Unpaid Work at NC State on OPT

Students often make arrangements for an unpaid position in their field at NC State University to stop the OPT unemployment clock if they are not able to find paid employment in their field within the first few months of their OPT period. In such cases, the student and the student’s NC State supervisor should ensure the no-pay position at NC State meets the legal requirements under the FLSA for the student to be an Unpaid Intern or Volunteer for Non-Profit Organizations. If there is any uncertainty about whether the no-pay position qualifies under the FLSA, the student and supervisor should consult David Perryman in the university’s Human Resources Department to assist with making the determination. As a reminder, in general, if the type of work being done is something the university normally pays an employee to do, or, if the work being done is something the department previously paid the student to do (such as a research assistantship or research position) it likely does not meet the FLSA requirements to legally be unpaid. OIS discourages students from accepting unpaid employment that does not meet FLSA requirements  because such employment does not stop the unemployment clock and constitutes a status violation.

Summary

While the issue of volunteering may seem simple: “I’m not getting paid, so that means I am volunteering and I don’t need work authorization…” it is actually a complex area where immigration regulations and labor laws intersect.
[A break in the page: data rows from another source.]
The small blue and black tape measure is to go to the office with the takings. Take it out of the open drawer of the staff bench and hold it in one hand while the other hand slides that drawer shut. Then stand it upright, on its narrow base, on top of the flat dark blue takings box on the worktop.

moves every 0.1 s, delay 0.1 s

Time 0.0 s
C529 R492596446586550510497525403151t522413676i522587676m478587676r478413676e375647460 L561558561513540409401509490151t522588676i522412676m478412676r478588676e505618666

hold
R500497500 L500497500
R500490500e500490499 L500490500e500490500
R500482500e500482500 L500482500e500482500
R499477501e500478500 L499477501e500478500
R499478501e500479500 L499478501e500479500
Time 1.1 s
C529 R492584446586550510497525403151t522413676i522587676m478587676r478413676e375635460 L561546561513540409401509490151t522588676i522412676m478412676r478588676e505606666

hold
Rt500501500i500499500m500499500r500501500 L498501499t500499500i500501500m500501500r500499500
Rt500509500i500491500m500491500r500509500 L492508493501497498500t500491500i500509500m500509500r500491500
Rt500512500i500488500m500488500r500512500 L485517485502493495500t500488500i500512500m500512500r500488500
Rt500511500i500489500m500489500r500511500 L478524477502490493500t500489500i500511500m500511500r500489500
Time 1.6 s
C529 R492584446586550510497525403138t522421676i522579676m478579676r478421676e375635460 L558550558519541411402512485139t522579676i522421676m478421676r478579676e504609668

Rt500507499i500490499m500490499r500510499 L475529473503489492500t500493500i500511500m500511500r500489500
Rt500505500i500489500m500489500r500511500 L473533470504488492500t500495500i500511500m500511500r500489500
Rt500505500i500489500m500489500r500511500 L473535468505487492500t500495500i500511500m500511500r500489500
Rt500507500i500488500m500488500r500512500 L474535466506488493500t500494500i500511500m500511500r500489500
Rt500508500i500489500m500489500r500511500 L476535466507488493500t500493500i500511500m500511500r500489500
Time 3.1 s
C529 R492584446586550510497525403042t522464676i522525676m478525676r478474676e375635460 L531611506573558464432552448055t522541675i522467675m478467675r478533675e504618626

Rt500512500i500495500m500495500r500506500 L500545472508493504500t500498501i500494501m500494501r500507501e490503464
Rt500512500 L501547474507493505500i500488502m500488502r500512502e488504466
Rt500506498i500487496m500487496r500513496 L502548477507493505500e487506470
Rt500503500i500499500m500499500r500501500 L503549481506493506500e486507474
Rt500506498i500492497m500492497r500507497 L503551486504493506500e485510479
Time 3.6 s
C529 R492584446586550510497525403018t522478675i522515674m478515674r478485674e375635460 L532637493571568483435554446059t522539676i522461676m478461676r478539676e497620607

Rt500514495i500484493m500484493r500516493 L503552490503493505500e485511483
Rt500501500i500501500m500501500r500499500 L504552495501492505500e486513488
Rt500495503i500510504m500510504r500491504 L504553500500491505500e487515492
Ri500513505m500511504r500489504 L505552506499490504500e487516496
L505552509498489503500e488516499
Taken together and largely simplified, this intersection of immigration and employment law means two things for F-1 and J-1 international students: if an employee-employer relationship exists, the employer must pay the employee AND the employee must have the proper work authorization to engage in the employment. In considering opportunities for volunteering, working, gaining experience, and employment, F-1 and J-1 can take the following steps to ensure they are protecting their immigration status:

  1. Carefully consider both immigration law, labor law, and all the factors that define employment
  2. Obtain proper authorization to engage in the employment before beginning employment
    1. As a reminder, any off campus employment for F-1 or J-1 students must be authorized
    2. Without proper work authorization, off campus employment would be considered a violation of your F-1 or J-1 requirements.
  3. Obtain and keep documentation of the nature of the work opportunity and proof of work authorization that corresponds to the period of the work experience

Remember, F-1 and J-1 students must be specifically authorized in writing before engaging in any off-campus employment. Without proper work authorization, off campus employment would be considered a violation of F-1 or J-1 requirements with serious, negative consequences. Consult OIS to find out if the opportunity you are considering may be considered employment and require work authorization before engaging in the opportunity.